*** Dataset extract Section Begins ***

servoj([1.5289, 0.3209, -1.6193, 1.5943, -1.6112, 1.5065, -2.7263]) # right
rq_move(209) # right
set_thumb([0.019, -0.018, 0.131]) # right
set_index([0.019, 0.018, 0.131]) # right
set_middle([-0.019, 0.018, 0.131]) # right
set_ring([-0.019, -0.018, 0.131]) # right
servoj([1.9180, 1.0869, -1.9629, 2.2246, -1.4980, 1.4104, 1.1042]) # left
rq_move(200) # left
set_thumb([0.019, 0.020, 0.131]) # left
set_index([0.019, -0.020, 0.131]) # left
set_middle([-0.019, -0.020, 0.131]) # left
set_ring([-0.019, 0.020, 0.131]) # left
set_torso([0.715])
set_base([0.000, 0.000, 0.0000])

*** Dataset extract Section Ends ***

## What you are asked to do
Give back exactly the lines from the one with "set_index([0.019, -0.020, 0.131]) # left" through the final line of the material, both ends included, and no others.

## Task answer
set_index([0.019, -0.020, 0.131]) # left
set_middle([-0.019, -0.020, 0.131]) # left
set_ring([-0.019, 0.020, 0.131]) # left
set_torso([0.715])
set_base([0.000, 0.000, 0.0000])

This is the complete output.